EasyJet Plc reiterated its plan to gear up operations to near pre-pandemic levels through the summer high season, as an easing of travel restrictions unleashes pent-up demand.

Europe’s second-biggest discount carrier managed to narrow its estimated loss in a fiscal first half roiled by the rise of the omicron variant of Covid-19 and has turned its focus to bringing back capacity. Booking volumes for summer are currently tracking ahead of the same time in 2019, the company said.

European airlines have seen a turnaround in ticket sales after authorities decided to live with the less-severe Covid infections and loosen travel curbs. EasyJet went from 50% of its 2019 schedule in January to 80% by March. The transition has been challenging, with the Luton, England-based carrier struggling to contend with rostering issues caused by renewed outbreaks among staff. 

“We’re confident in our plans for this year and beyond which will see EasyJet emerge as one of the winners in the recovery,” Chief Executive Officer Johan Lundgren said on a call with reporters. “We remain absolutely focused on creating shareholder value.”

The company estimates its loss narrowed to between 535 million pounds and 565 million pounds ($696 million-$735 million) for the first half ended March 31, compared with a 701 million-pound loss in the year-earlier period. 

Rising energy costs, staffing issues, and ramp-up challenges mean “the road to a full recovery remains long and bumpy,” said Allegra Dawes, senior airlines analyst at Third Bridge.

EasyJet shares were up 0.8% to 546.80 pence as of 10:39 a.m. in London.

The flying schedule for the current quarter will be about 90% of 2019 levels, the company said in a statement Tuesday.

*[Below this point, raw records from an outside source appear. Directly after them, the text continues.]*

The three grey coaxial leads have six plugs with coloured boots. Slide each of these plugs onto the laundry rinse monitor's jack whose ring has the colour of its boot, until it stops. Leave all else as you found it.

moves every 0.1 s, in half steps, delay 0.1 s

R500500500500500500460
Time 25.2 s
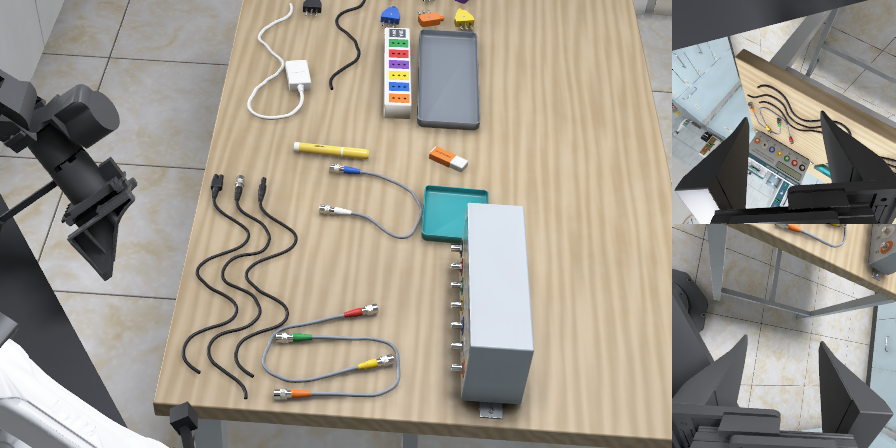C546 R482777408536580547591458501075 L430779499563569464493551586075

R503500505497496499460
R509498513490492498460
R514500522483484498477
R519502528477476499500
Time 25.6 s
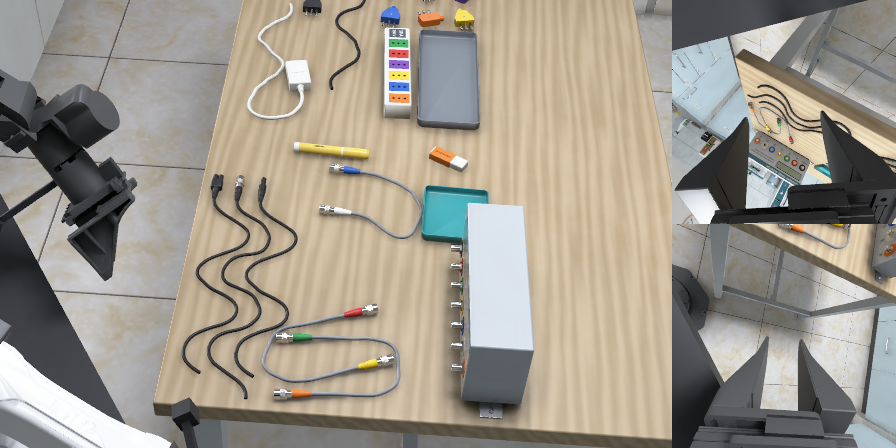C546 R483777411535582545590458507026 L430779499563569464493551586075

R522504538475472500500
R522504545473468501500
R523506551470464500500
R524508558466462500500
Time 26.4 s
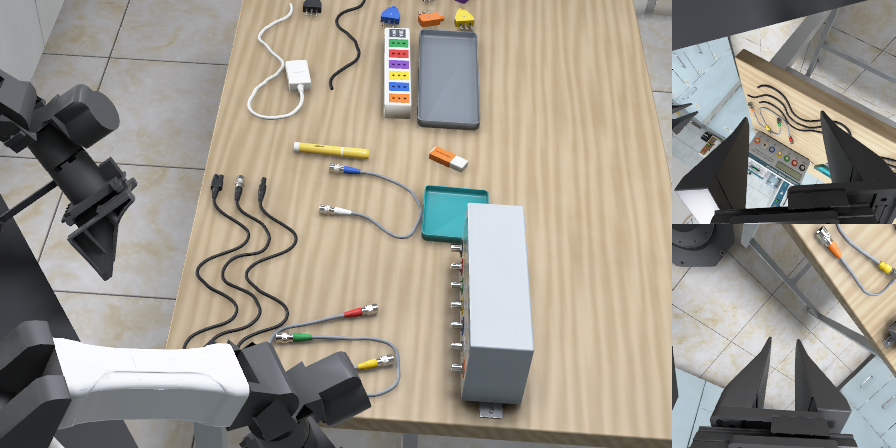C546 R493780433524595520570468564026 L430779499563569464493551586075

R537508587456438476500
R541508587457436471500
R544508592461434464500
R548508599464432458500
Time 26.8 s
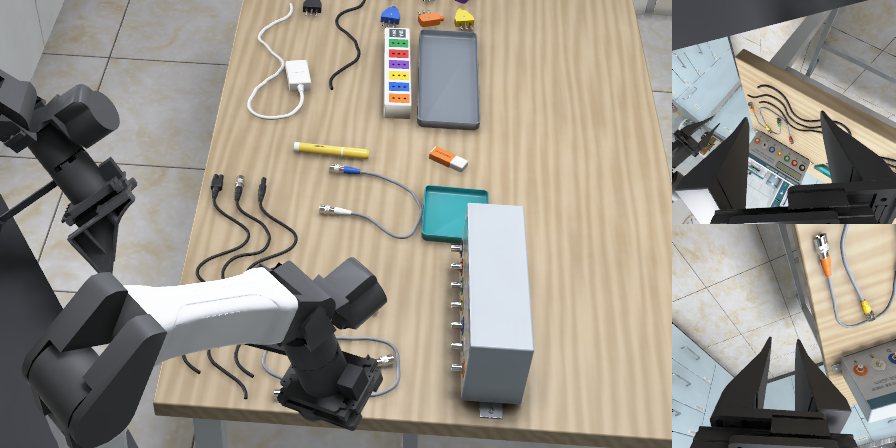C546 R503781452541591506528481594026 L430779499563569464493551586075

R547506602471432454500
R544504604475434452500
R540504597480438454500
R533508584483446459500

EasyJet is seeing strong demand in Greece, and expects to be the biggest carrier to the Greek islands this summer. 

“The leisure destinations—the beach routes—are doing very well for us,” Lundgren said. “Those traditional destinations around the Mediterranean are doing really well.”

Larger rival Ryanair Holdings Plc has also forecast a strong summer, despite inflation’s tightening effect on household budgets.

Covid Cancellations

EasyJet and full-service carrier British Airways have had to cancel flights over the Easter holiday period, with airports also contending with resource and staffing shortages.

While EasyJet expects crew members to return to work as the spike in Covid cases reduces, that hasn’t happened yet and infection levels remain high, Lundgren said. At some of the carrier’s bases, absence levels are as high as 20%, he said.

The other major challenge has been fuel prices, which have surged since the Russian invasion of Ukraine. EasyJet said it had hedged 64% of its fuel requirements for the six months ending in September at $571 per metric ton, about half of the market price.